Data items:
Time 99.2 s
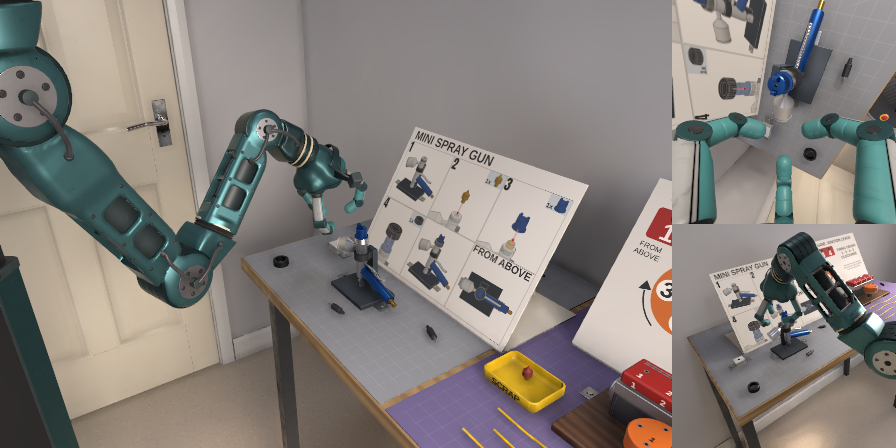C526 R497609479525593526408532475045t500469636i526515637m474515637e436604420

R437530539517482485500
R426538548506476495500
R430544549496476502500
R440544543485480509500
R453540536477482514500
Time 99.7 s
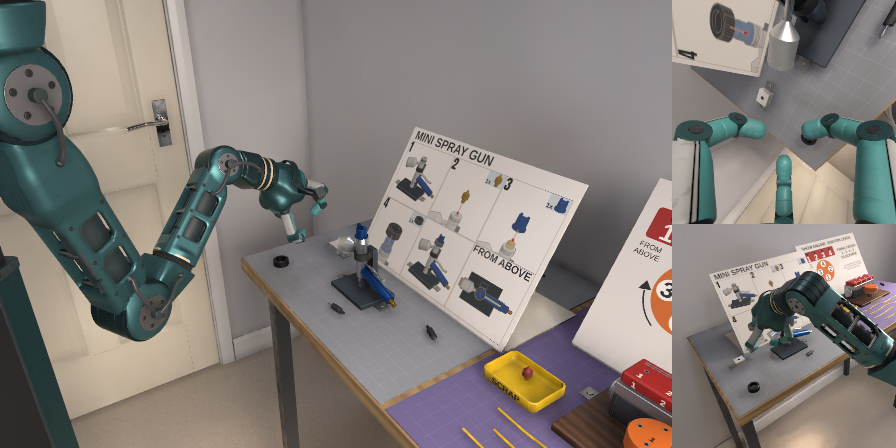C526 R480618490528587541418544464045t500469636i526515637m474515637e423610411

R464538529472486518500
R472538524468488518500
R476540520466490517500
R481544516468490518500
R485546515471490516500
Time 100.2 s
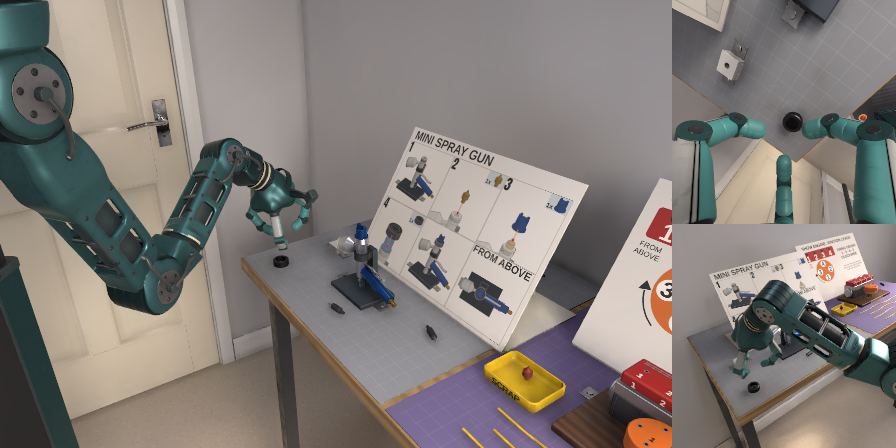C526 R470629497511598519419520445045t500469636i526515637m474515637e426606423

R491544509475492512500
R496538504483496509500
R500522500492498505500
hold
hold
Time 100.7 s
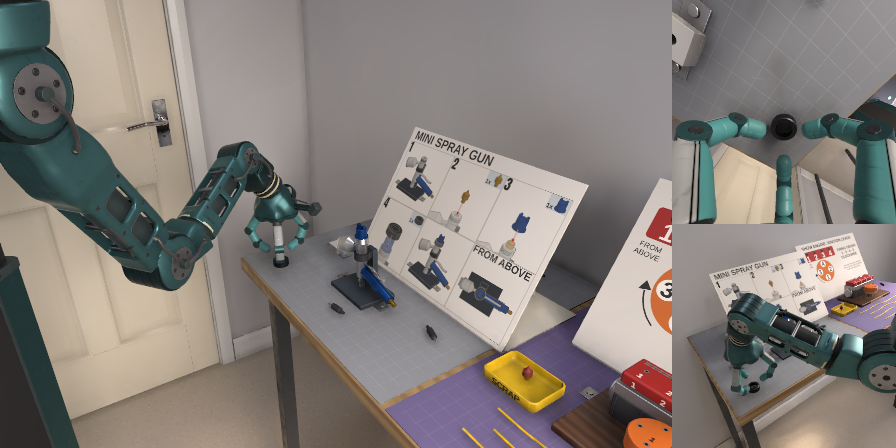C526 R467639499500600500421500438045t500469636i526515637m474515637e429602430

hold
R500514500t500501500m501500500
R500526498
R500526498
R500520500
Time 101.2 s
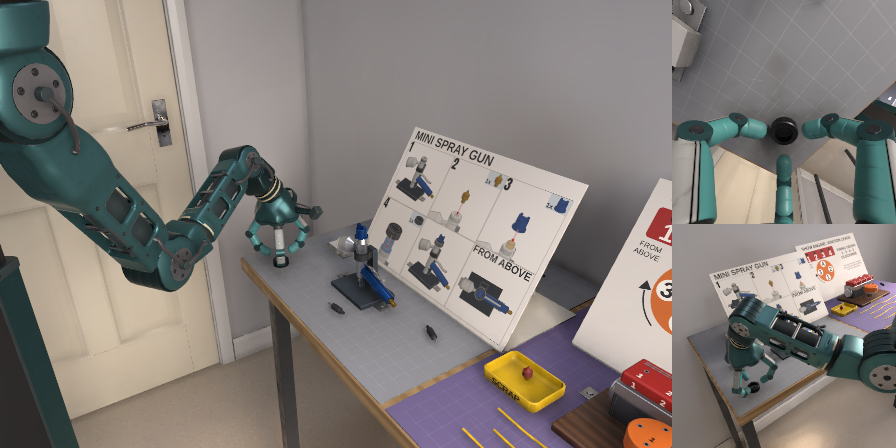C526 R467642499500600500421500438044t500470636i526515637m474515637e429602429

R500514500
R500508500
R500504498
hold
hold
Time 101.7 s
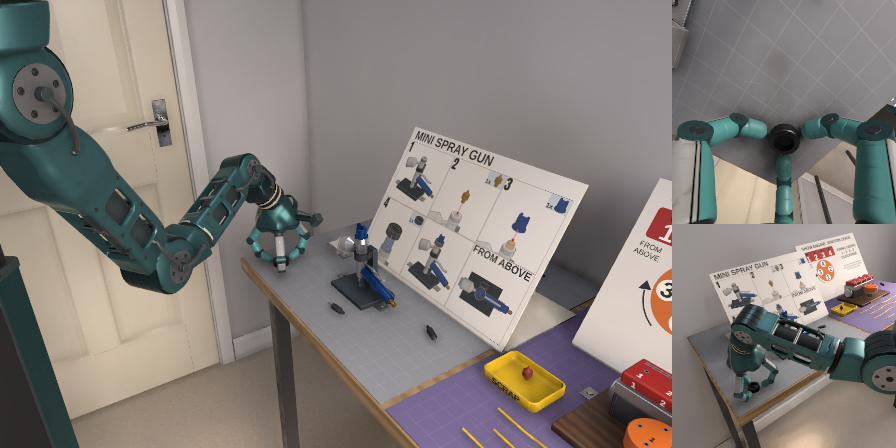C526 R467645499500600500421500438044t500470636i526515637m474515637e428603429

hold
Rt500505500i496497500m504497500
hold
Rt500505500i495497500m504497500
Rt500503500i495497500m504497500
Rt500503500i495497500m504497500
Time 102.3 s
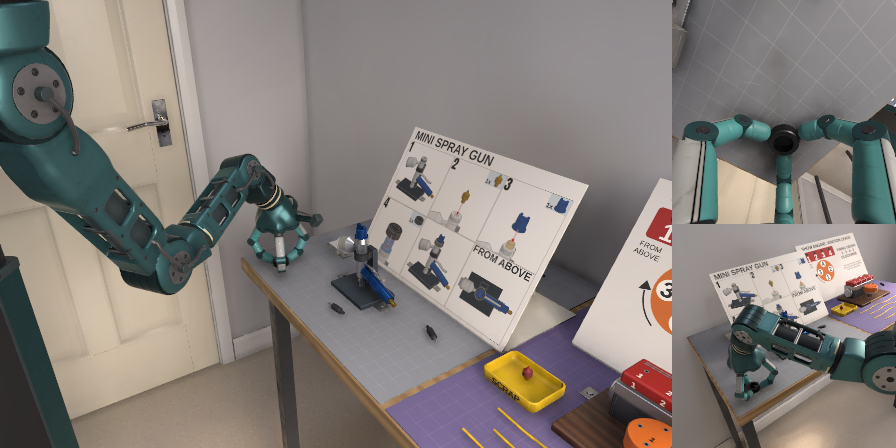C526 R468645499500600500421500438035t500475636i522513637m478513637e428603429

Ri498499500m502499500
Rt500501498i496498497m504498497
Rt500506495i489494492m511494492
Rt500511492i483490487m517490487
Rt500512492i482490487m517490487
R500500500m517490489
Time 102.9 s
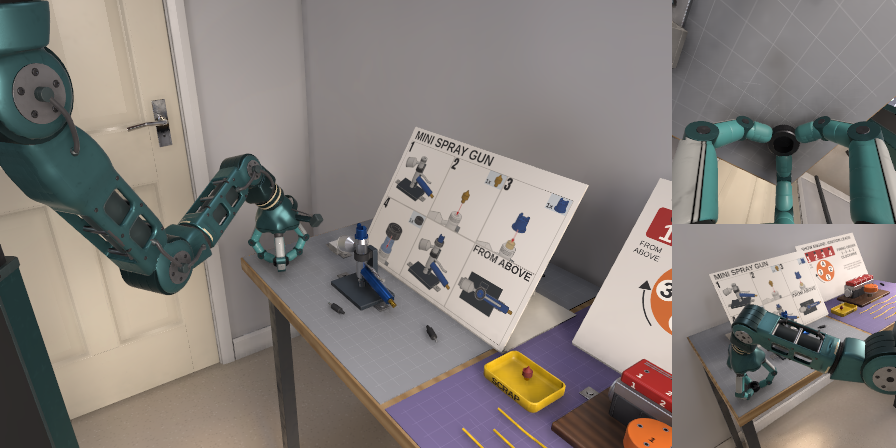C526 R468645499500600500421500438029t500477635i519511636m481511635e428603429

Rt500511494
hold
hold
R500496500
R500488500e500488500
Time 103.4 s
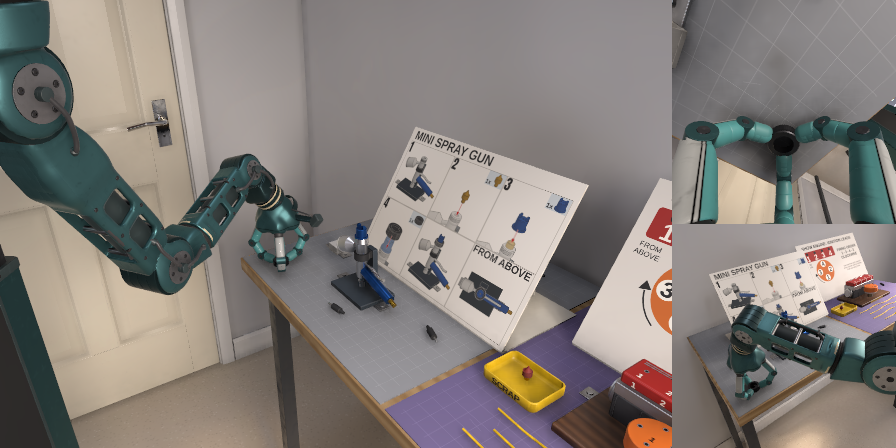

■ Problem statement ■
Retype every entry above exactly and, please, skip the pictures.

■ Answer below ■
Time 99.2 s
C526 R497609479525593526408532475045t500469636i526515637m474515637e436604420

R437530539517482485500
R426538548506476495500
R430544549496476502500
R440544543485480509500
R453540536477482514500
Time 99.7 s
C526 R480618490528587541418544464045t500469636i526515637m474515637e423610411

R464538529472486518500
R472538524468488518500
R476540520466490517500
R481544516468490518500
R485546515471490516500
Time 100.2 s
C526 R470629497511598519419520445045t500469636i526515637m474515637e426606423

R491544509475492512500
R496538504483496509500
R500522500492498505500
hold
hold
Time 100.7 s
C526 R467639499500600500421500438045t500469636i526515637m474515637e429602430

hold
R500514500t500501500m501500500
R500526498
R500526498
R500520500
Time 101.2 s
C526 R467642499500600500421500438044t500470636i526515637m474515637e429602429

R500514500
R500508500
R500504498
hold
hold
Time 101.7 s
C526 R467645499500600500421500438044t500470636i526515637m474515637e428603429

hold
Rt500505500i496497500m504497500
hold
Rt500505500i495497500m504497500
Rt500503500i495497500m504497500
Rt500503500i495497500m504497500
Time 102.3 s
C526 R468645499500600500421500438035t500475636i522513637m478513637e428603429

Ri498499500m502499500
Rt500501498i496498497m504498497
Rt500506495i489494492m511494492
Rt500511492i483490487m517490487
Rt500512492i482490487m517490487
R500500500m517490489
Time 102.9 s
C526 R468645499500600500421500438029t500477635i519511636m481511635e428603429

Rt500511494
hold
hold
R500496500
R500488500e500488500
Time 103.4 s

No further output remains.